Christopher Lloyd, Great Dixter
Garden Design
Calimesa, CA

That detail , Lloyd ’s willingness to let plants sow themselves and find their own seat within the garden , exemplifies what Marco Polo Stufano say made him love Great Dixter “ from the first moment I saw it ” in 1967 . Stufano was a young man in a haste then , having just taken over management of Wave Hill , a drop 28 - acre estate of the realm that , over the next couple of decennium , he would rick into the most exciting public garden in the United States . He did n’t get together Lloyd on that trip ; intention on see to it as many English gardens as potential , Stufano had no time to speak . There was a strong good sense of the military man , though , Stufano says , in the “ exemption ” with which he used the industrial plant .

Great Dixter ’s wild flower meadow . Photo by : Clive Nichols .

Stufano would pick up on the use of self - sown plant in his own garden making at Wave Hill : “ We always counted on self - sowings . ” What he found at Great Dixter , though , on that first trip ( he has returned many time since and now counts the owner as a friend ) was far more than this simple deception . Lloyd was an early counsellor of meadow horticulture ( he credits his mother with first bringing wild flower into the area of uncut pasturage through which one approaches the firm ) . He has , harmonize to Stufano , a crucial affection for specie - type plant or for cultivars in which the wild thanksgiving and beauty persist . This give his plantings an extraordinary fluidity . At Great Dixter , Stufano feel none of the “ blusher - by - number ” planting in sharply delineated block that he so disliked in American gardens of that era ( the belated ’ 60s and early ’ 70s ) . Instead , Lloyd let the plants immingle .

Christopher Lloyd, Great Dixter
Garden Design
Calimesa, CA

“ They drift , ” explain Stufano . “ They fall , they fall over each other , they climb up each other , they fraternise with each other . ” Yet , he adds , “ always with an middle to color combination and textural combinations . ”

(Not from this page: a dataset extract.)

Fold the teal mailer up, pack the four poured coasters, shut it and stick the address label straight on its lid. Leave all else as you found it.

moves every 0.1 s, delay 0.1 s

That most difficult horticultural reconciliation act , of loosen the constraints on the plants without renounce esthetic control , is something we as Americans still need to study , agree to Stufano . Hinkley says that on a visit this past summer he found a model for horticultural matureness : Lloyd ’s appetite for plant novelties seems to have slackened , overtaken by a fascination with wringing startling Modern spirit out of tried - and - true plants by juxtapose them in unexpected ways .

It is Lloyd , though , who ( typically ) has the last word . Soon after taking on a young horticultural collaborator , Fergus Garrett , in 1993 , he wrote of how the two of them had just ripped out Edwin Lutyens ’ rose garden to make distance for an “ exotic garden ” in which they would experiment with flora combinations mean to make a tropic effect in late summer and fall . “ We ’re going place , ” wrote Lloyd , then well into his senior years , “ and it ’s exciting . ” If there is a spirit of American gardening , that must be it .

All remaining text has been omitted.